Table 6. Geochronological data covering Tertiary thermal event in the Lower terrane of the Rhodope massif (see references for more ages).

Rock type (location, *=Bulgaria) Age (Ma) Method Reference
    Rb-Sr  
Pegmatoid (Thassos) 51.4 ± 0.8 white mica [Wawrzenitz & Krohe, 1998]
Pegmatoid (Thassos) 51.3 ± 0.7 white mica [Wawrzenitz & Krohe, 1998]
Pegmatoid (Thassos) 51.2 ± 0.5 white mica [Wawrzenitz & Krohe, 1998]
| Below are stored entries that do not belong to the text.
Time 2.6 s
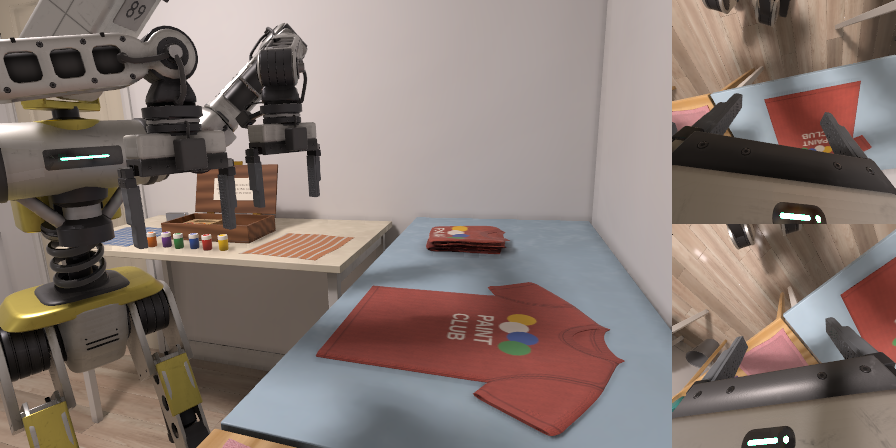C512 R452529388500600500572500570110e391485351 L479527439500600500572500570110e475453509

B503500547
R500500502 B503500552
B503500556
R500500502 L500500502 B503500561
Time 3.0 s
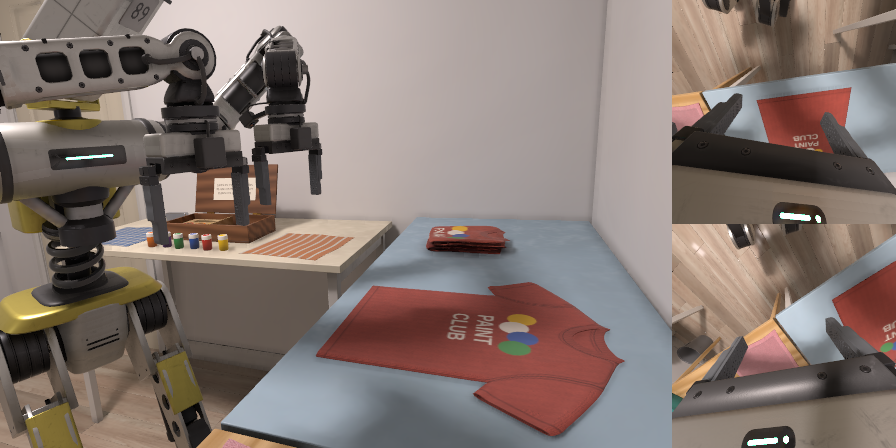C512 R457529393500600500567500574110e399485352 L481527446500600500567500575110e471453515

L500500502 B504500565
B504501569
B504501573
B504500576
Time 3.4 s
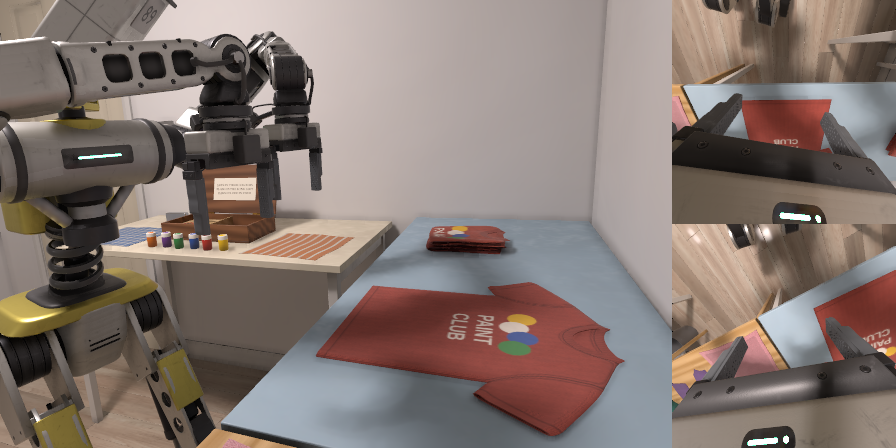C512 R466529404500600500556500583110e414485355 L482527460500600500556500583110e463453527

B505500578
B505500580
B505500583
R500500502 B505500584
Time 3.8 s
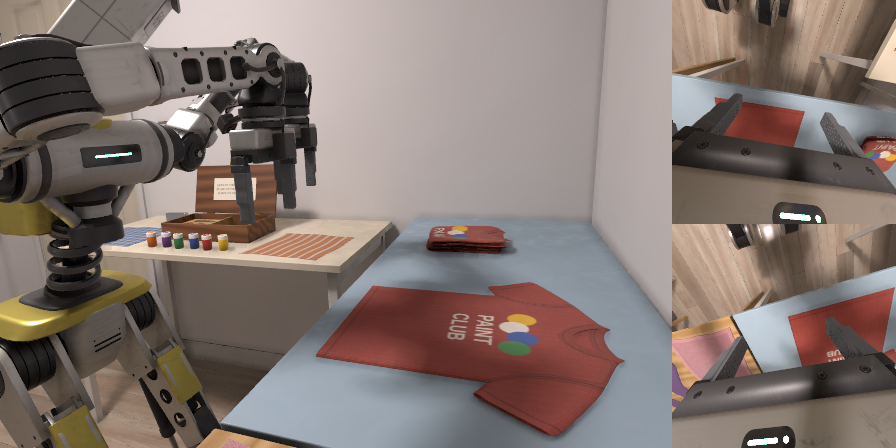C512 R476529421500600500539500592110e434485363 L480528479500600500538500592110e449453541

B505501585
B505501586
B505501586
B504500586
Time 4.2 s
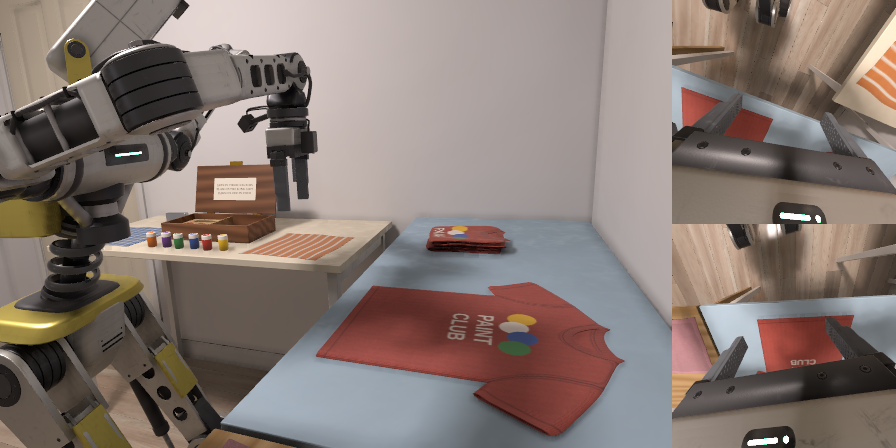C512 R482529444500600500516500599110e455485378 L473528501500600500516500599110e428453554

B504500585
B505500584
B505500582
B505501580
Pegmatoid (Thassos) 40.3 ± 0.4 biotite [Wawrzenitz & Krohe, 1998]
Pegmatoid (Thassos) 39.0 ± 0.4 biotite [Wawrzenitz & Krohe, 1998]
Orthogneiss (Kechros) 37.2 ± 0.3 white mica [Wawrzenitz & Mposkos, 1997]
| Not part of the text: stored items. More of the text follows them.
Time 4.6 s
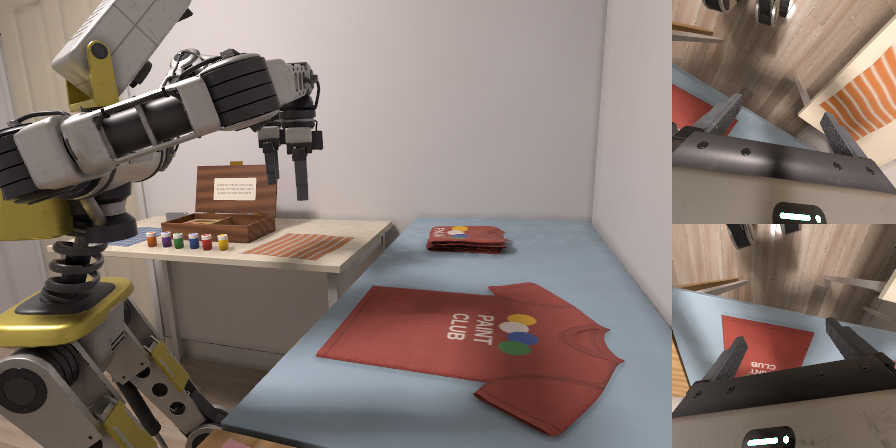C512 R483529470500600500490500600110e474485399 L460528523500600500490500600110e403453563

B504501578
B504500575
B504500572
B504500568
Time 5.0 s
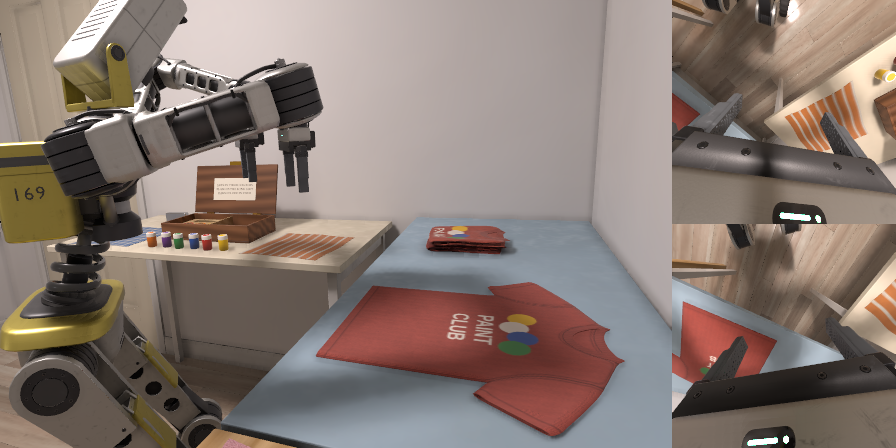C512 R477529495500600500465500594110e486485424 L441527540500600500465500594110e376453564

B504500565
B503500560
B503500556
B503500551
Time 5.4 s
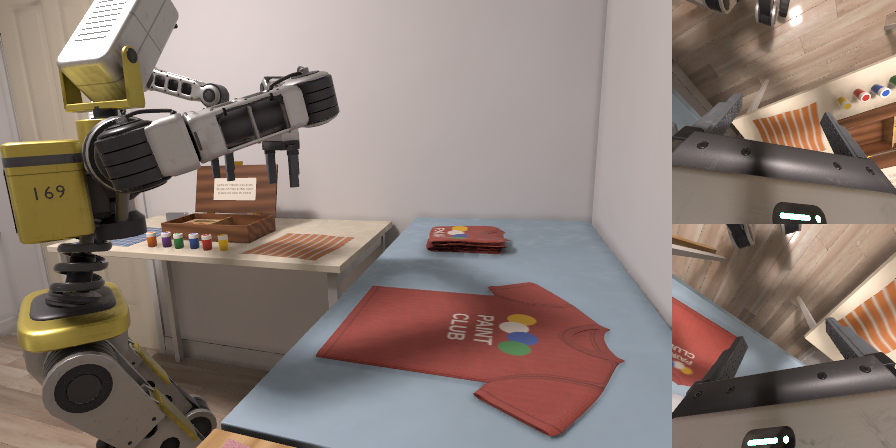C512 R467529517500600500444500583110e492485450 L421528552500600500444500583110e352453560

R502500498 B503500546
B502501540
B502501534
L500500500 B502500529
Various gneiss (Thassos) 27.4 to 12 many micas [Wawrzenitz & Krohe, 1998]
Paragneiss (Pangaion) 22.6 ± 0.7 muscovite [Del Moro et al., 1990]
Paragneiss (Pangaion) 22.3 ± 0.7 muscovite [Del Moro et al., 1990]
Paragneiss (Pangaion) 18.3 ± 0.6 muscovite [Del Moro et al., 1990]
Paragneiss (Pangaion) 12.6 ± 0.4 biotite [Del Moro et al., 1990]
Paragneiss (Pangaion) 12.2 ± 0.4 biotite [Del Moro et al., 1990]
    40Ar/39Ar  
Orthogneisses (several places) 42-19 white micas [Lips et al., 2000]
Gneiss (Kato Nevrokopi) 34.0 ± 0.3 muscovite [Moriceau, 2000]
Gneiss (Kato Nevrokopi) 30.9 ± 0.4 biotite [Moriceau, 2000]
Granodiorite (Kavala) 15/11/11 biotite-K-feldspar [Dinter et al., 1995]
    Fission-track  
Various rocks (Thassos, Kavala) < 10 apatite [Hejl et al., 1998]
Gneiss+schists (Drama, Serres) 11.8 to 17.8 apatite [Hejl et al., 1998]

Metamorphism

Metamorphic ages mostly obtained from micas refer to a set of cooling ages between ca. 50 and <15 Ma for temperatures higher than ca 250°C (Table 6). These ages, similar to those reported for the Intermediate Units (Table 4), are unevenly distributed and thus refer to a regional thermal system that affected all tectonic units, disregarding tectonic contacts. Youngest ages centered on the Pangaion denote the influence of the Strymon Detachment.